The humor in NBC's fan-and-Presidential-favorite comedy resonates from its handle on small-town government.

My personal politics aside, it warmed my heart a wee bit to hear that the Obamas consider NBC's Parks and Recreation a family favorite.

The sitcom, now in its fifth season, is the closest thing we have these days to an heir to Andy Griffith's comedy legacy. It's sharp, funny, at times gut-busting, occasionally sentimental, and unlike most comedy today, built solidly on a belief that every character can be warm and likable.

I've been living in Collingswood for a little over a year now, and I've learned to deeply love this small town for both its conventions and quirks. And it's easy to see how the fictional town of Pawnee, IN (which Parks and Rec calls home) echoes some elements found right here in C'Wood.

Read up on some of the awesome, ridiculous earnestness of recent Collingswood town meetings here and here and here, and then watch the video link (above).

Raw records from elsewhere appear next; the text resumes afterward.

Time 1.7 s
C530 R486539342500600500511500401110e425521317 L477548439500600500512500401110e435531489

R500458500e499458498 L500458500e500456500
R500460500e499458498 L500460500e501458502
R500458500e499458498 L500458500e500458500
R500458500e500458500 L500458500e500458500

Now, tell me this isn't art imitating life.

And that's why I love Collingswood, and that's why I love Parks and Rec. There is joy, and frustration, and legitimate nobility in the goings-on of small-town politics.

Like The Andy Griffith Show and Northern Exposure and Twin Peaks (well, that one deserves some discussion...) before it, Parks and Recreation is one big hug of a civics lesson, every week, and if you're not watching it yet, you really should be.

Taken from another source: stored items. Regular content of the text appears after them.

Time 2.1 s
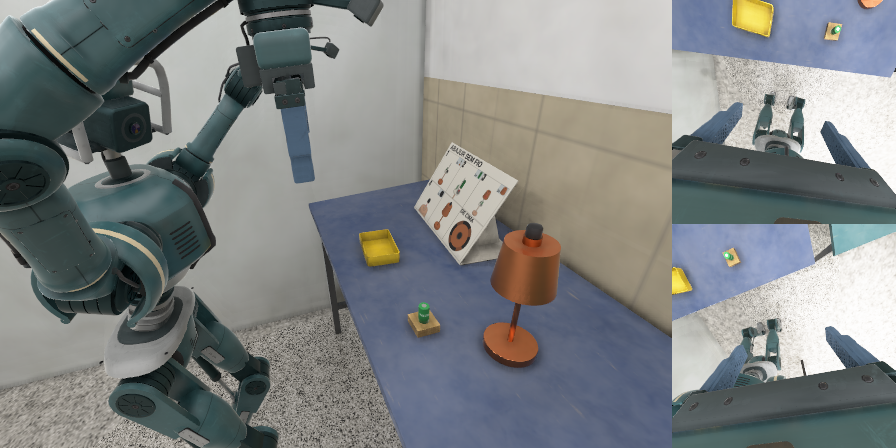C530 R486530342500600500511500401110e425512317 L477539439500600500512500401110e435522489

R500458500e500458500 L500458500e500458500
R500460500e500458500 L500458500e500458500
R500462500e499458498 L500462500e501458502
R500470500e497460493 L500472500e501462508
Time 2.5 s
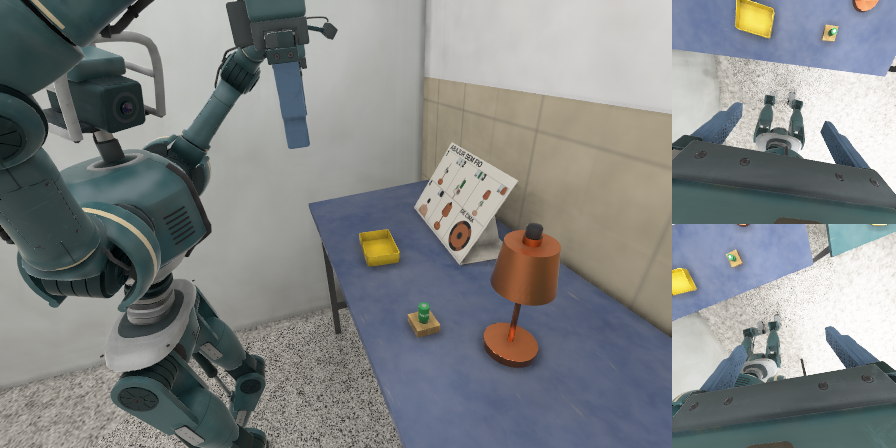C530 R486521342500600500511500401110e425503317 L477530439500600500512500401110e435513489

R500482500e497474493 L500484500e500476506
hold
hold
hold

Last season, in which Leslie Knope (Amy Poehler) makes a bid for City Council, was just added to Netflix. I dare you to watch all 22 episodes of this season and NOT start to cry and holler in the last five minutes of the finale. I double-dog-dare you.

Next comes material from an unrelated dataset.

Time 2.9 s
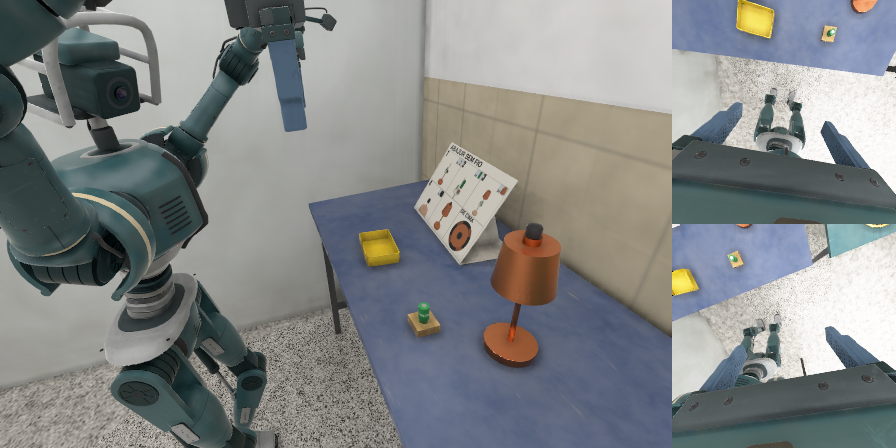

So, onto the regular part of every column:


Well, you know I want you to watch Parks and Rec. But let's go with something else here this week.

Go On (NBC, Tuesdays, 9pm) features Matthew Perry as a sportscaster dealing with the nigh-bottomless grief of losing his wife...and it's a comedy.

I'm a big fan of the makeshift family formed out of his support group, and I've been rooting for Perry to find his footing ever since Friends. Studio 60 didn't do it, and the less said about Mr. Sunshine, the better. So, here's hoping Perry has a multi-season winner on his hands. Tune in and let me know your thoughts.


Parks and Recreation is your ticket to joy, friends. If the above paragraphs don't convince you, just start watching from the top of Season Two (the six episodes that comprise season one are sort of a mess, but it kicks into high gear with "Pawnee Zoo," in which Leslie accidentally gay-marries two penguins and has to deal with the fallout).

Other standout episodes that would be right at home in Collingswood include: "Go Big or Go Home," "Harvest Festival," "Born and Raised," "The Trial of Leslie Knope," and the genius "Win, Lose or Draw," featuring Paul Rudd in perhaps his funniest role to date. Check it out.


After this week, if you're still watching 2 Broke Girls, even ironically, you're a terrible, subhuman creature. Just stop. Stop. Please, stop.